Der bereits in den 80er Jahren als Film umgesetzte Stoff von George R.R. Martins Science-Fiction Storys Nightflyers schafft es erneut auf den Bildschirm. Dies in Form einer von SyFy umgesetzten Serie, welche in Deutschland in naher Zukunft auf Netflix laufen soll.

Lest in unserer Nightflyers Kritik, ob sich ein Blick lohnt oder ihr die Schotten eures Raumschiffs lieber verschlossen halten solltet.

 

Nightflyers Handlung:

Die Serie startet mit einem Flash Forward, was dem Zuschauer allerings erst später klar wird. Wir sehen Dr. Agatha Matheson, eine (oder vermutlich die letzte) Überlebende eines Ereignisses auf dem Raumschiff ‚Nightflyer‘, die von ihrem Kollegen Rowan mit einer Axt gejagt wird. Gerade so schafft sie es, eine Warnung ins All zu schicken mit dem Inhalt, die ‚Nightflyer‘ weder jemals wieder zu betreten, noch sie zur Erde zurück zu bringen. Da ihre Situation auswegslos scheint nimmt sie sich anschließend selbst das Leben, indem sie sich mit einer Säge den Hals aufschneidet.
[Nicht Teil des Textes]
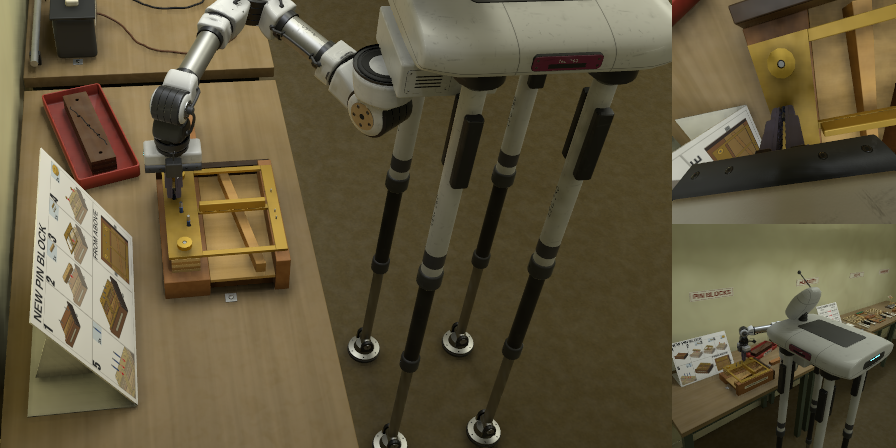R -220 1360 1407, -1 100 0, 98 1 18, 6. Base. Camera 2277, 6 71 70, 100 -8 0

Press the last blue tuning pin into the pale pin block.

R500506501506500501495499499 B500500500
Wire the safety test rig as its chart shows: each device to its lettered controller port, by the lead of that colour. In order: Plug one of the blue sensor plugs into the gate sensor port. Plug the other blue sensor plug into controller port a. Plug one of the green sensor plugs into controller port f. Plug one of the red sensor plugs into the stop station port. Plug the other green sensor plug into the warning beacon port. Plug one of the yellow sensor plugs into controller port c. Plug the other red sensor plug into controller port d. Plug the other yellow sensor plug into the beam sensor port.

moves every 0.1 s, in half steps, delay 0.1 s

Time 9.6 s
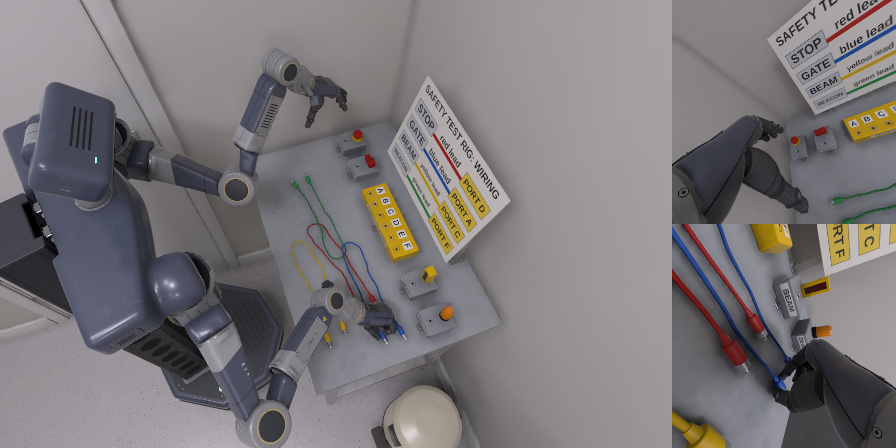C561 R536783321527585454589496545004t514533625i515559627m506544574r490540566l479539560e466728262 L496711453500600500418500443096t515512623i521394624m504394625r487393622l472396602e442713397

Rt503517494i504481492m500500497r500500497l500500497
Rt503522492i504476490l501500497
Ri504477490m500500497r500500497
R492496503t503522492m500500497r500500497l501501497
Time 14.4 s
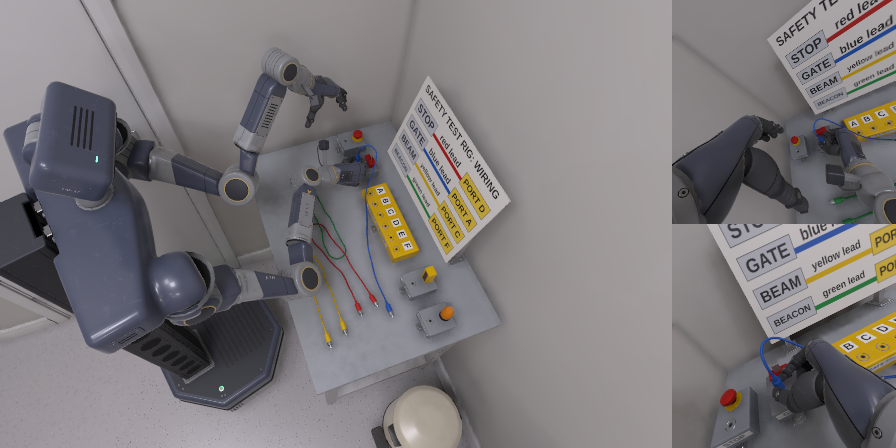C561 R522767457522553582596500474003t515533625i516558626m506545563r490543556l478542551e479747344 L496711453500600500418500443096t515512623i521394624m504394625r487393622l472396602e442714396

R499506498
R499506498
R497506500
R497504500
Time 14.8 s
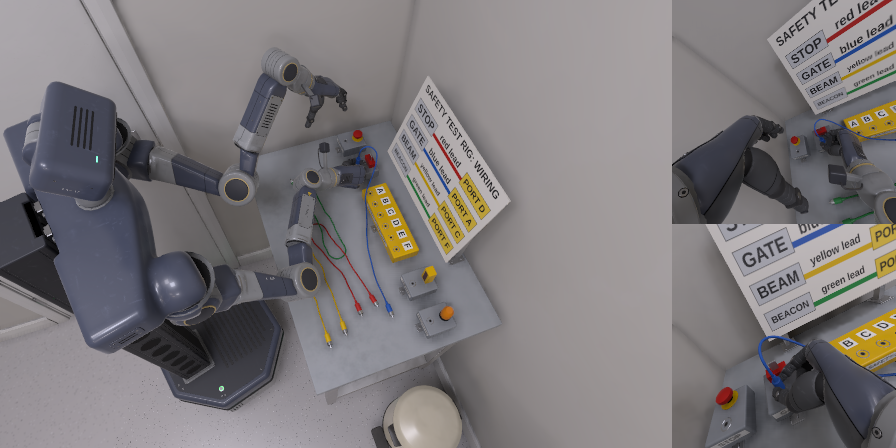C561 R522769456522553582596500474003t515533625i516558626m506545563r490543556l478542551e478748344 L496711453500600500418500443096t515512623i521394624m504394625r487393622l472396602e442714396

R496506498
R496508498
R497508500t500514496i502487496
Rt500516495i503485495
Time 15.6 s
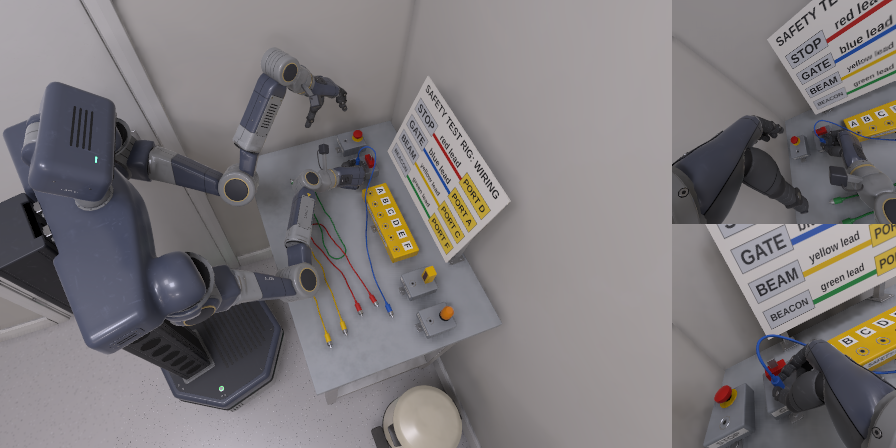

Es folgt ein Zeitsprung in die Vergangenheit. Wir sehen die Erde im Jahr 2092 / 2093, welche durch den Einfluss der Menschen ihre Ressourcen erschöpft hat. Ein großer Teil des Planeten ist mittlerweile von Wasser bedeckt und der letzte Ausweg scheint es zu sein ein Raumschiff auszusenden um mit den außerirdischen Lebensformen „Volcryn“ Kontakt aufnehmen. Deren Anwesenheit ist der Menschheit wohl schon eine Zeit bekannt, allerdings haben die Aliens bisher auf keinen einzigen Kommunikationsversuch der Menschen reagiert. Um dies zu ändern wird ein Team an Bord der ‚Nightflyer‘ entsandt, welches unter anderem auch den in Gefangenschaft lebenden Telepathen Thale beinhaltet. Da in der Nähe der Außerirdischen ähnliche Energieströme gemessen wurden wie bei Telepathen, erhofft sich die Mannschaft über Thale eine Verbindung herstellen zu können.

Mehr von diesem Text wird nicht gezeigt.